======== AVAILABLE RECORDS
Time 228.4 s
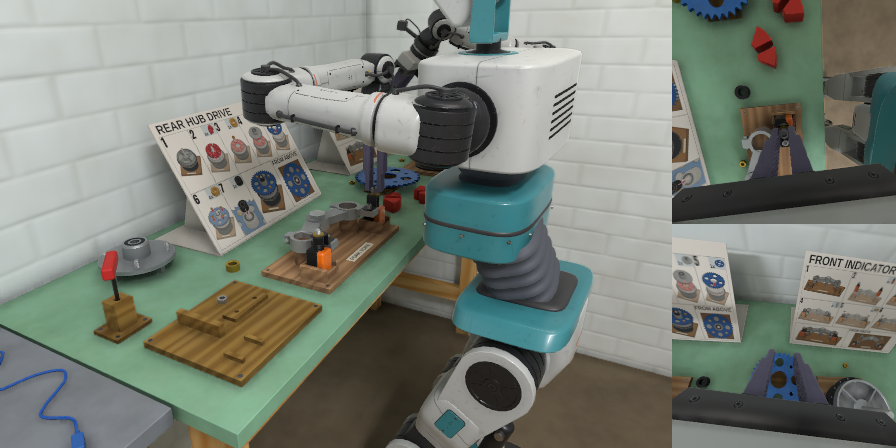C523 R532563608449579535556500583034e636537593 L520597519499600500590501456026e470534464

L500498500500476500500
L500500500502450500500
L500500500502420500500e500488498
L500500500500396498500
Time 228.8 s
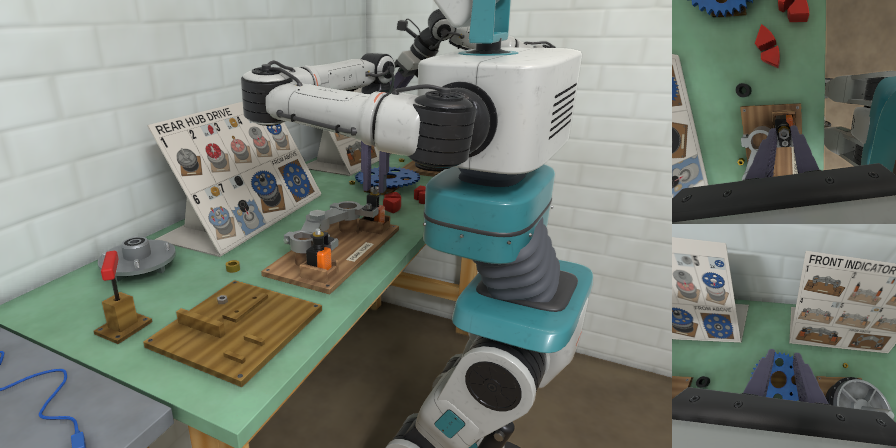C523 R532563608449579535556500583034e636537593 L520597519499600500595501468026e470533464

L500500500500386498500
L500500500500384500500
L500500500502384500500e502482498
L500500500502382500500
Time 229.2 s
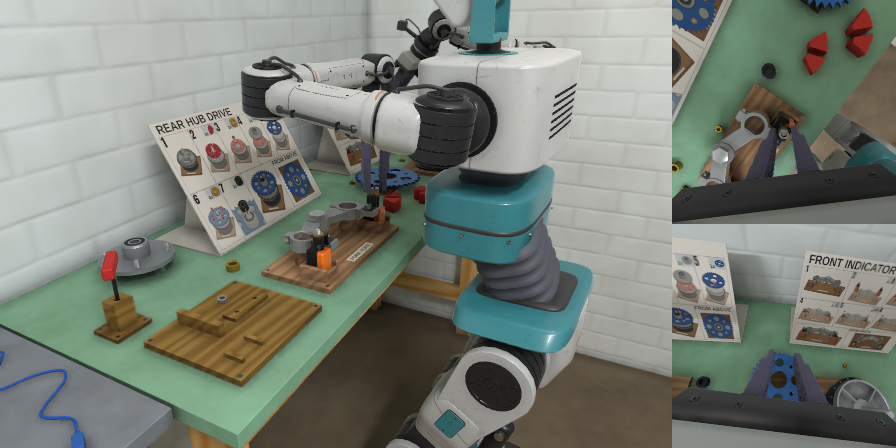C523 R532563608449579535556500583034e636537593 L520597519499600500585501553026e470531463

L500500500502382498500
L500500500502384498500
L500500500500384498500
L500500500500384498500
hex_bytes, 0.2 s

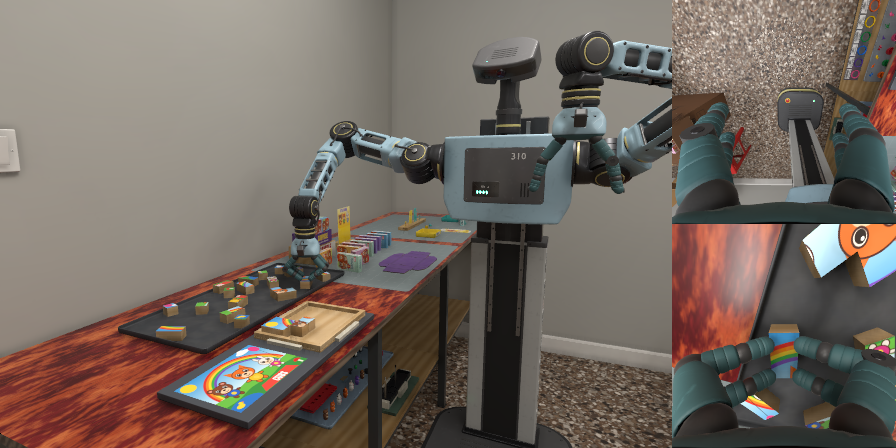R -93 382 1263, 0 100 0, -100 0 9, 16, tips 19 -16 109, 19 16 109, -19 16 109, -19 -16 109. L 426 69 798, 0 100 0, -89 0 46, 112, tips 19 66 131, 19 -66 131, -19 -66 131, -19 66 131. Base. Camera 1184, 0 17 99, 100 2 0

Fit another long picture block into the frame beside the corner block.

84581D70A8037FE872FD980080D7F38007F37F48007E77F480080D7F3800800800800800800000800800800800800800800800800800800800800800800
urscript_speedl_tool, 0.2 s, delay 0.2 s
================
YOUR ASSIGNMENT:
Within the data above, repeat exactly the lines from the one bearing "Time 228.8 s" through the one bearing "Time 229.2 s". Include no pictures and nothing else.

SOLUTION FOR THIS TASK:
Time 228.8 s
C523 R532563608449579535556500583034e636537593 L520597519499600500595501468026e470533464

L500500500500386498500
L500500500500384500500
L500500500502384500500e502482498
L500500500502382500500
Time 229.2 s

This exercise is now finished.